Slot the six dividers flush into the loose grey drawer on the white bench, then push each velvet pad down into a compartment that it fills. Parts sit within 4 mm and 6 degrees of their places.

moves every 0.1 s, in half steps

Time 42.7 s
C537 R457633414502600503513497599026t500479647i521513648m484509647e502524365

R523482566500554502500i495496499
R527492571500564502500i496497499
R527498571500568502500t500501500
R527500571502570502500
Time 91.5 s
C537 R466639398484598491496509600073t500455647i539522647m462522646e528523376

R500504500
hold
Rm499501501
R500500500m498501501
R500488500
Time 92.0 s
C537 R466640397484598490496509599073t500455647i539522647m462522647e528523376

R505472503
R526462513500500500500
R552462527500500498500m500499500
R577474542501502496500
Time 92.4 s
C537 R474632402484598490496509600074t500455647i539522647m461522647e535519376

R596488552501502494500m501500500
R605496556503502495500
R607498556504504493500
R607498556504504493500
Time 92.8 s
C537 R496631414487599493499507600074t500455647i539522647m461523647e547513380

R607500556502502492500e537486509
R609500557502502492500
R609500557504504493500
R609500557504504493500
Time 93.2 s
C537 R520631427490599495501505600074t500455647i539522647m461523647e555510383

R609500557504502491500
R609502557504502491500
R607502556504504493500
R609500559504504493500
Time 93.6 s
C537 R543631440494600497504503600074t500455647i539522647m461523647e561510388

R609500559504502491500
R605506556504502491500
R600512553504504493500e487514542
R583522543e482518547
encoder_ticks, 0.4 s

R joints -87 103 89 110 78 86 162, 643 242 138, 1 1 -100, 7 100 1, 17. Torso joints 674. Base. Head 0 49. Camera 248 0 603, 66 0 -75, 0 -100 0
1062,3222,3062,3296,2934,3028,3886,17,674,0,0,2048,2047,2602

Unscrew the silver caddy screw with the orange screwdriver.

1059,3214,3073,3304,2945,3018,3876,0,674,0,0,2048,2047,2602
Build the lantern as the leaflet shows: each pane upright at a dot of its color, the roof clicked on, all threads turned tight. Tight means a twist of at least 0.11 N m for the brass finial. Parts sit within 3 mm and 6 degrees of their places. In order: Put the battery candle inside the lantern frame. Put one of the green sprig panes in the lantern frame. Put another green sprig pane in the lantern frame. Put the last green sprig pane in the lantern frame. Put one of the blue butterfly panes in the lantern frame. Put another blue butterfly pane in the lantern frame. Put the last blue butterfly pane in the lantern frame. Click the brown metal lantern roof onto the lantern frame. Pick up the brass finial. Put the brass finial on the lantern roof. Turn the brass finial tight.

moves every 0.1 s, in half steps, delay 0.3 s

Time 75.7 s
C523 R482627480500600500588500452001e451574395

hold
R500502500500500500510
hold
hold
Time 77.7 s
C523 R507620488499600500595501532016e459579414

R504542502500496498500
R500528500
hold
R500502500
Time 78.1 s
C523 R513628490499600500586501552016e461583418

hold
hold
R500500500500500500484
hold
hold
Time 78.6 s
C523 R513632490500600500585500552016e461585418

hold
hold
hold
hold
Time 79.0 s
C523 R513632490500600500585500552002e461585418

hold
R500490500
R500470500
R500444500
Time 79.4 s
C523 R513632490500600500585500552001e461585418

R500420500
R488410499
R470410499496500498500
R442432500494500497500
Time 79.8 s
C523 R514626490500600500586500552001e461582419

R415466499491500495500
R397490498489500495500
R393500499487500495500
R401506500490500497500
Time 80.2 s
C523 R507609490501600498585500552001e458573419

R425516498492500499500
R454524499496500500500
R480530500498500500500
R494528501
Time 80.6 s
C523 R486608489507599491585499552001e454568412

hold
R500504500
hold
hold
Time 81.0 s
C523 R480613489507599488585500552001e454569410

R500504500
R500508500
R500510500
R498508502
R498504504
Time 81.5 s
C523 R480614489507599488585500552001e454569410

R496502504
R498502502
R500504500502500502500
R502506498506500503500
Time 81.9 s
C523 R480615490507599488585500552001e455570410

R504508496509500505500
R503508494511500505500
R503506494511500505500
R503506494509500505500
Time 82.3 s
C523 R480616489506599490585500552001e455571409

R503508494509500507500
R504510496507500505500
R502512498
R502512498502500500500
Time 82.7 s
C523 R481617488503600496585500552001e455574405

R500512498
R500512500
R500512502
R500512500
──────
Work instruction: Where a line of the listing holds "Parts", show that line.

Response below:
Slot the six dividers flush into the loose grey drawer on the white bench, then push each velvet pad down into a compartment that it fills. Parts sit within 4 mm and 6 degrees of their places.
Build the lantern as the leaflet shows: each pane upright at a dot of its color, the roof clicked on, all threads turned tight. Tight means a twist of at least 0.11 N m for the brass finial. Parts sit within 3 mm and 6 degrees of their places. In order: Put the battery candle inside the lantern frame. Put one of the green sprig panes in the lantern frame. Put another green sprig pane in the lantern frame. Put the last green sprig pane in the lantern frame. Put one of the blue butterfly panes in the lantern frame. Put another blue butterfly pane in the lantern frame. Put the last blue butterfly pane in the lantern frame. Click the brown metal lantern roof onto the lantern frame. Pick up the brass finial. Put the brass finial on the lantern roof. Turn the brass finial tight.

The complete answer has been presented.